Sein Sie doch nicht curios, Herr Ammer! versetzte Leisetritt. Es ist Mancher schon in der Kutsche gefahren, der in jungen Jahren sich mit Hacke und Beil abplagen mußte, und umgekehrt haben alte Leute den Karren geschoben, denen als Schuljungen die Schreibebüchel von Bedienten nachgetragen wurden. Aber wissen Sie, Herr Ammer, Jugend, die aus gutem Herzen die Worte der Schrift befolgt, hat ein fröhliches Alter zu erwarten. Und das thun Ihre Söhne, gesegn' es ihnen der Herr! Die beiden Handwerksburschen, denen Christlieb das Zweigroschenstückel gab, werden sie nicht vergessen, die lieben Herzen, und die paar so verschenkten Batzen werden dreihundertfach wiederkommen.

Wo trafst du meine Kinder? fragte Ammer.

Bei der dreieckigen Scheuer, erwiderte Leisetritt. Sie ruhten eben aus neben dem Wegweiser, unter dem die Handwerksburschen saßen, als ich mit meinem klimprigen Fuhrwerk vorbeikam. Sie haben sich auch nicht gar zu lange dort verhalten, wie ich sehe, denn dort kommen sie eben die Gasse neben Goldschmied's Garten herauf. – Guten Abend, Herr Ammer. Ich muß mich scharf dazu halten, wenn ich vor Finsterwerden noch über's Pochwasser kommen will; behüt' Sie Gott!

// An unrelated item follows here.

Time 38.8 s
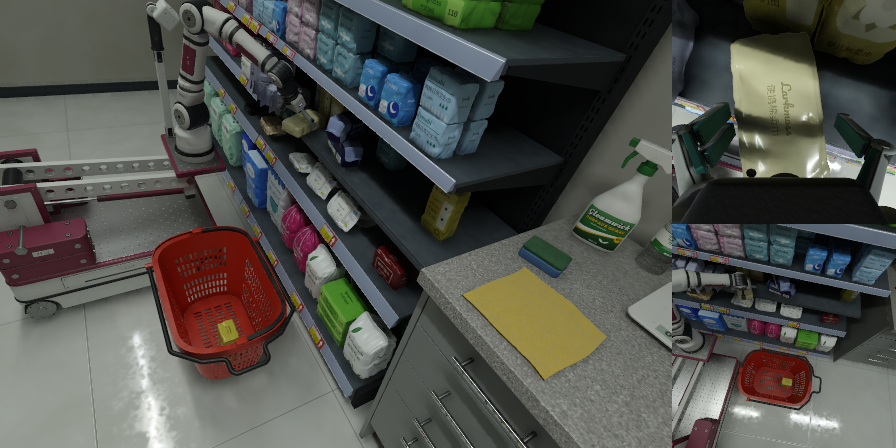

Gute Geschäfte! versetzte der Weber. Wenn du wieder des Weges kommst, kannst du mit zufragen. Die Florel wird inzwischen wohl 'was Scherbel machen.

Ammer rückte sein Käppchen, der Glassammler schlang das Tragseil um die Handhaben seines Karrens und fuhr in langsamem Schritte aus dem Dorfe der steinigen Oede zu, die an das Rohr stieß.